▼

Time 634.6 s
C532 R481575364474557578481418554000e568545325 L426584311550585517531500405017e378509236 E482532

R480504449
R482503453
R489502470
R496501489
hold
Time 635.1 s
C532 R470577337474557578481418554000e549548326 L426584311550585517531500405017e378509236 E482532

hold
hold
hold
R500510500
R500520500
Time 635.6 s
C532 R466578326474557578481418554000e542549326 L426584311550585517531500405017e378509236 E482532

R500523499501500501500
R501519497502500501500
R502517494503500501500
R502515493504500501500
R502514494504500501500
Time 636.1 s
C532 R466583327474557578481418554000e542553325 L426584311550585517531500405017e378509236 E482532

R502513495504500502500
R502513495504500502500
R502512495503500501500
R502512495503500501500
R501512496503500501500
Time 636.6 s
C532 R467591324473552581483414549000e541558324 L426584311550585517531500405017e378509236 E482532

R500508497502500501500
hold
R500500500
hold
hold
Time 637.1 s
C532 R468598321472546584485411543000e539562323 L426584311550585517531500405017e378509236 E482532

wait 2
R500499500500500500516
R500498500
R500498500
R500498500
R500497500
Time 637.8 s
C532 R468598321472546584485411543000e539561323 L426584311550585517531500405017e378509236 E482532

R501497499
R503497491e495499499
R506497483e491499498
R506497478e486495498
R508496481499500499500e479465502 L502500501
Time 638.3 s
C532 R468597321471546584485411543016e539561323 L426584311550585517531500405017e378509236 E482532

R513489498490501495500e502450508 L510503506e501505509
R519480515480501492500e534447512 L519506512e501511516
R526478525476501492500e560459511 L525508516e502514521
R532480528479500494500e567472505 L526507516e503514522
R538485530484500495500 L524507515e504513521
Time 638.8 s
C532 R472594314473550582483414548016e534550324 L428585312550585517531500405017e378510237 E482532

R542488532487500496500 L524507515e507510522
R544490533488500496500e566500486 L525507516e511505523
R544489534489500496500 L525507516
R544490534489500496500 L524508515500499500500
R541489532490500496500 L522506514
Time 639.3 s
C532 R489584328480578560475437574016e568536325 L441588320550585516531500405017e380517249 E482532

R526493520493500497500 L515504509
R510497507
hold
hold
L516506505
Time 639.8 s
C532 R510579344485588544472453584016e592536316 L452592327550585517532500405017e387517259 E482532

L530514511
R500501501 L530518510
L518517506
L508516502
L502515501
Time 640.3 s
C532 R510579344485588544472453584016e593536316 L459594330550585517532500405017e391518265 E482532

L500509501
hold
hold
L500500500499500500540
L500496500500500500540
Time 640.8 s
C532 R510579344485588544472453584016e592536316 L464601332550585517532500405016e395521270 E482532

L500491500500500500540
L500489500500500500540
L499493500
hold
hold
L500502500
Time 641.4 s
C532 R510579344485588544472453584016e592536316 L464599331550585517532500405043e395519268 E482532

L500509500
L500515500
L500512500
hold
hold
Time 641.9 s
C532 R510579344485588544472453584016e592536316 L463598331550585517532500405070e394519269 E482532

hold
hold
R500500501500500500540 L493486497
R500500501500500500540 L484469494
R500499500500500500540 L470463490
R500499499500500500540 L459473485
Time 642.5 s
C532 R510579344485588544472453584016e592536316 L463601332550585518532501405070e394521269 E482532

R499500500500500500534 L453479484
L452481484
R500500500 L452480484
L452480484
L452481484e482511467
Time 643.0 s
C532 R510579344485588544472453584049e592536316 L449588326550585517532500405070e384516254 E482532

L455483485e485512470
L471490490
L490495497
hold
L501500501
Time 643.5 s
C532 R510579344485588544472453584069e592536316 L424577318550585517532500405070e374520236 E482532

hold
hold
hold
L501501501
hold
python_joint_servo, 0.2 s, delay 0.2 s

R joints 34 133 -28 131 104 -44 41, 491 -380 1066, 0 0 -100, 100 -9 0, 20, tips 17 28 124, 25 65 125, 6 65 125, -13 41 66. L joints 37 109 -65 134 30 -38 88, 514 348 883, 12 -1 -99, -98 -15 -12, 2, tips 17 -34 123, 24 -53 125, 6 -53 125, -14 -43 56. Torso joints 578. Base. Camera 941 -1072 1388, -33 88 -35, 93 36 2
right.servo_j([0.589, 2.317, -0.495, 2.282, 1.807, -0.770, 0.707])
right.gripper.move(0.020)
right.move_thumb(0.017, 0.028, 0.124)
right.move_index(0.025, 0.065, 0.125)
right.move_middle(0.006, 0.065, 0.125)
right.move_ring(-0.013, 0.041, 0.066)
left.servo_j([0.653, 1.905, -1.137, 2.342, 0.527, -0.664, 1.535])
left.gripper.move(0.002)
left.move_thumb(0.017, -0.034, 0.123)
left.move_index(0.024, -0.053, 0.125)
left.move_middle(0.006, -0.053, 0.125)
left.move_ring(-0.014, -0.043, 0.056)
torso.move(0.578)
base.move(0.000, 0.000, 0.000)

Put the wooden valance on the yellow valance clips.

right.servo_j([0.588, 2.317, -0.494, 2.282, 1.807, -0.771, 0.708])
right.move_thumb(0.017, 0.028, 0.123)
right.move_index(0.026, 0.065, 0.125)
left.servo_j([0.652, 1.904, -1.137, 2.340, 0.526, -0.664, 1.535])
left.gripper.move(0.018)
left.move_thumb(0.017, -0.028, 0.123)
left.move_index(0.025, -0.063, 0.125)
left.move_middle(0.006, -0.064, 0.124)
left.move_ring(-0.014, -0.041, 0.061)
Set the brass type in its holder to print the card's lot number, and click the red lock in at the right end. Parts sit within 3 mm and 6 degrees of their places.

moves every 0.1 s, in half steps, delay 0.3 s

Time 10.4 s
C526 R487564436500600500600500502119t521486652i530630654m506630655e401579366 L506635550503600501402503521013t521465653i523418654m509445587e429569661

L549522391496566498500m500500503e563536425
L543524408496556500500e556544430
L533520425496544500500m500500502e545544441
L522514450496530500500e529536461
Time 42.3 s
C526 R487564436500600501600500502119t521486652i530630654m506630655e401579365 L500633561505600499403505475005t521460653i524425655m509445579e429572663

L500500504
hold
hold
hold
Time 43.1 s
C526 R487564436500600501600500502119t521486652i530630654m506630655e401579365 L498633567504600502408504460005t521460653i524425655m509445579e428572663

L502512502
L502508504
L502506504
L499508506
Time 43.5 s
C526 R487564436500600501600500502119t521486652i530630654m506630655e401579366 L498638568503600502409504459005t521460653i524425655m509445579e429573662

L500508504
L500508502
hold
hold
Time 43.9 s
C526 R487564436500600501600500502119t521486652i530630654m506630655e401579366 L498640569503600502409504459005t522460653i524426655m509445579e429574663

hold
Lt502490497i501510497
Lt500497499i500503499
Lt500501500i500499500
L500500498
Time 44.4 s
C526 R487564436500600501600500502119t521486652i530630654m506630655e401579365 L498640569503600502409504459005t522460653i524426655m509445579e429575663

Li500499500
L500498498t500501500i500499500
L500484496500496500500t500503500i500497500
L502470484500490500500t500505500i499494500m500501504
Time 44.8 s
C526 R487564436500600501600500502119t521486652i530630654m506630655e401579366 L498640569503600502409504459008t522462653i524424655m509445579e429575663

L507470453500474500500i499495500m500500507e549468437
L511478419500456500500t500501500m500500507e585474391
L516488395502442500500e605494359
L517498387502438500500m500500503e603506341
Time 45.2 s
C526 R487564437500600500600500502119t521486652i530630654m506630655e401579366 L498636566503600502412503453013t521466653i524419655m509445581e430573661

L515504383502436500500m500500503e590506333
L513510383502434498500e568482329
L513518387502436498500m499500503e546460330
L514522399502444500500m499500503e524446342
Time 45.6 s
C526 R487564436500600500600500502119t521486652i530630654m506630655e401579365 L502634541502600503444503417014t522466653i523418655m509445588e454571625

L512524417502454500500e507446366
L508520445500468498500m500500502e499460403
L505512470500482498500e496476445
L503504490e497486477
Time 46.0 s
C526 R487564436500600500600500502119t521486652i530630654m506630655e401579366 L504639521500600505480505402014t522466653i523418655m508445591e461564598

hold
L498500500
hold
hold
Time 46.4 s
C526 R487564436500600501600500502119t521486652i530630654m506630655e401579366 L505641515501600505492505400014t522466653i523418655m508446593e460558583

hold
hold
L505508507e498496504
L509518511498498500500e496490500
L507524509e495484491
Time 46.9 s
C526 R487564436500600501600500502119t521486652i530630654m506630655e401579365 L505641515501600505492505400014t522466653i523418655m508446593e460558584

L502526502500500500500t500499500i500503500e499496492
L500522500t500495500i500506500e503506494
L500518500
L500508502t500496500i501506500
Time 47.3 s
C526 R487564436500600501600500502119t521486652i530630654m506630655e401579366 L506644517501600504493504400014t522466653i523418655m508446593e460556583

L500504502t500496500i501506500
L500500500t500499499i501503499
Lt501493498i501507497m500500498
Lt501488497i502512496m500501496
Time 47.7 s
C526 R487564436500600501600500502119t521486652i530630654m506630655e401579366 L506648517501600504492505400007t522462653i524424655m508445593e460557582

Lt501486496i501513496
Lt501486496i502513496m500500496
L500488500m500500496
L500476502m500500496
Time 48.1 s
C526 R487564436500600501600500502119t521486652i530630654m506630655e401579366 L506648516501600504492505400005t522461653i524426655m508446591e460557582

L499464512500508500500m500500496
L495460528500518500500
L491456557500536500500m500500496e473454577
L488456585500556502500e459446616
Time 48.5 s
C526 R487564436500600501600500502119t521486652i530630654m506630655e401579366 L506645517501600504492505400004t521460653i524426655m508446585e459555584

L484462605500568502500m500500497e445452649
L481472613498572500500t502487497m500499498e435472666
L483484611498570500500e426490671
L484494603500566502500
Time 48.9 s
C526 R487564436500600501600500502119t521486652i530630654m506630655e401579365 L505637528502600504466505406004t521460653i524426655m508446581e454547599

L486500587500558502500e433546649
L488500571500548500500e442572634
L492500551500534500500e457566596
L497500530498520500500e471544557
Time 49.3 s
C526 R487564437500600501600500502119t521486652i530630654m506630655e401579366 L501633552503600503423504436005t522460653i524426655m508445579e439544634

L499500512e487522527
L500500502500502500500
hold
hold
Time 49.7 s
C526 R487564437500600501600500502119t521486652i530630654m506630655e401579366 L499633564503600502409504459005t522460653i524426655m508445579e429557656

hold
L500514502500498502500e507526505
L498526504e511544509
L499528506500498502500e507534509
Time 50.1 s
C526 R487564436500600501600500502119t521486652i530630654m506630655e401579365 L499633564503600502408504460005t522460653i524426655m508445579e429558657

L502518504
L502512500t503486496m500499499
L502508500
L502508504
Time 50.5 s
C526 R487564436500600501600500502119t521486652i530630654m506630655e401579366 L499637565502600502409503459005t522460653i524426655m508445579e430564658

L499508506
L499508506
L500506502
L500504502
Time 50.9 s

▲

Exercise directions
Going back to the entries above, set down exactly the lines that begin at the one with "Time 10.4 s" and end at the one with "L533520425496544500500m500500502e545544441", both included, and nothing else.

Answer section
Time 10.4 s
C526 R487564436500600500600500502119t521486652i530630654m506630655e401579366 L506635550503600501402503521013t521465653i523418654m509445587e429569661

L549522391496566498500m500500503e563536425
L543524408496556500500e556544430
L533520425496544500500m500500502e545544441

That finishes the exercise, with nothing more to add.